In praise of the infinite mind

image“I am enough of an artist to draw freely upon my imagination. Imagination is more important than knowledge. Knowledge is limited. Imagination encircles the world.”
― Albert Einstein

Through a plus thirty year career, and traipsing even further back, all the years of education, it has really bothered me that the best people have failed. And when I say this, it is not in any way to personalise this statement. It is actually stated on behalf of a host of fellow managers and students, those especially, who found the system insurmountable and succumbed, thus never reaching their true potential which was clearly visible.

This life is designed in the present. It is designed to function and operate on the limitations of present systems, technology and ability. The world appreciates those who carry the norms of this world on their back. In the working corridors of the world, people who hold sway, are those who efficiently and unquestionably go about the work of the day. The most appreciated is the SMART worker, who will deliver expectations in time and without much question. The world functions a bit like an ant colony, efficient, unimaginative, conformist. The ordinary rules us!

The SMART worker will be further appreciated, if they can continue to do this day after day, year after year, with a total disregard for attrition. Over a career, this worker will prosper in the system and simultaneously protect and sustain it. Little tinkering will occur, but a revolution will not come from such a one. Typically, as the Bell Curve predicts, almost 96% will conform to this system – 68 normal and 14 on either side of it.

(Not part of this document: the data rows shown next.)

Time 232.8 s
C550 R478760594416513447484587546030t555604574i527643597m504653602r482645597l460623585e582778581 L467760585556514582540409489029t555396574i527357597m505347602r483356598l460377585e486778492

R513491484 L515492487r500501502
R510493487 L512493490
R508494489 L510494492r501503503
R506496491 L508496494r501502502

On the other hand there will be that 2 percent on the absolute right of the Bell Curve, who will be totally out of the box thinkers. They will be gifted people, who will challenge the system, see images which others simply cannot visualise and invariably will also challenge the status quo. They will be passionate and emotional and express their thoughts while taking on the system. These outliers, will generally be considered mavericks and the system will tend to be mildly contemptuous of them (I have seen plenty of very ordinary managers, laugh about such talented individuals). Typically, in our structured working systems, these mavericks will fail. Alas, there have been legions of such failed people, throughout the history of this world, who have been ground into the dust. My heart bleeds for such people. If given the opportunity, they could have done so much, but they never had the conformist switch.

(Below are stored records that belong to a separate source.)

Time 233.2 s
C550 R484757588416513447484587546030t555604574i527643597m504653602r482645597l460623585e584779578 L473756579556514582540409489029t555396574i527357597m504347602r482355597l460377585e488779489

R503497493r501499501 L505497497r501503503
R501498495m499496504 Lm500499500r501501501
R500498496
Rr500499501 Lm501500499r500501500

Nevertheless, there are some of these gifted people, who despite the system and walls manage to wriggle free and achieve something. These are the ones who change the world. How they succeed is more in the hands of Allah (some may call it luck, or low probability numbers finally working out). Think Prophets immediately. That is an obvious given. But there are others, less blessed humans, like Newton, MichaelAngelo, Rumi and Biruni. For every age a band of gifted people lifted their prevailing society. Almost all science, art, literature, discoveries etc has been achieved by such people. Humans through the folds of history owe a huge debt to the ones who stuck their neck out, imagined, created and moved society a major notch each time. This note is a thank you note and in praise of the infinite mind.

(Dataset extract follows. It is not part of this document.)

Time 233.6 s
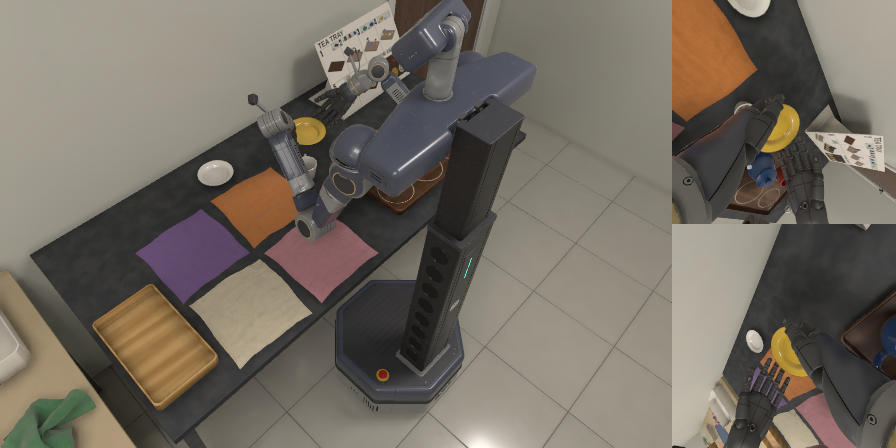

There are not too many of these individuals in comparison to their achievement. Some infact went to their permanent resting place without any acknowledgement of achievement and greatness. Only later would such people be recognised. Van Gogh is an example. So just imagine a world where no Archimedes made his discovery. Or Newton did not expound his theory, or Shakespeare not write his plays, or Ibn Batuta not travel his miles, or Einstein not work out the theory of relativity. We could still be living in the dark ages, hunting with primitive weapons, speaking a stunted tongue and living in our little hole. Our world would have been just the few square miles around us, that we would cover during our lives, never knowing there was a world and people beyond. Think about it!